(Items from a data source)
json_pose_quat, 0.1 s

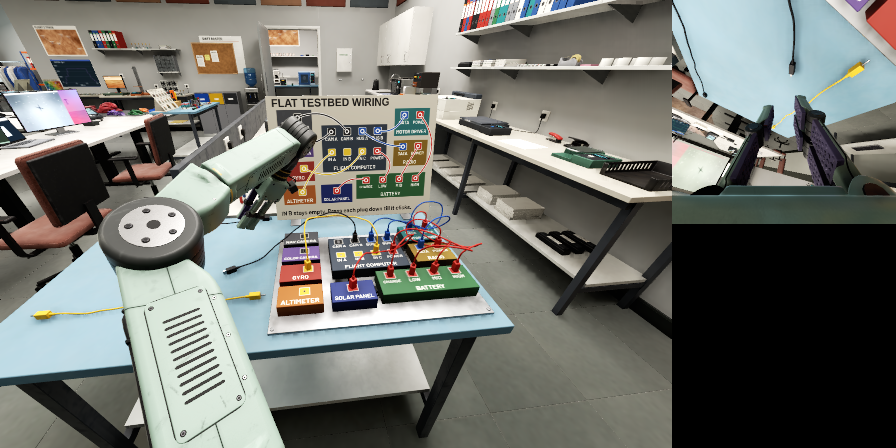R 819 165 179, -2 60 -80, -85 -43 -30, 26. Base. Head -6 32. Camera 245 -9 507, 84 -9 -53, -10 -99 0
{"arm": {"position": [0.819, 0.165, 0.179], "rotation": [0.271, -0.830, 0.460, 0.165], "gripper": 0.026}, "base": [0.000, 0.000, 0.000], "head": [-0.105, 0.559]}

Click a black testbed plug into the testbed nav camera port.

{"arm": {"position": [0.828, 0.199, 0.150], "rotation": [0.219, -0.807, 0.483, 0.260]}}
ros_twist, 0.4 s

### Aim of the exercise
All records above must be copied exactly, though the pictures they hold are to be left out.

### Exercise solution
json_pose_quat, 0.1 s

R 819 165 179, -2 60 -80, -85 -43 -30, 26. Base. Head -6 32. Camera 245 -9 507, 84 -9 -53, -10 -99 0
{"arm": {"position": [0.819, 0.165, 0.179], "rotation": [0.271, -0.830, 0.460, 0.165], "gripper": 0.026}, "base": [0.000, 0.000, 0.000], "head": [-0.105, 0.559]}

Click a black testbed plug into the testbed nav camera port.

{"arm": {"position": [0.828, 0.199, 0.150], "rotation": [0.219, -0.807, 0.483, 0.260]}}
ros_twist, 0.4 s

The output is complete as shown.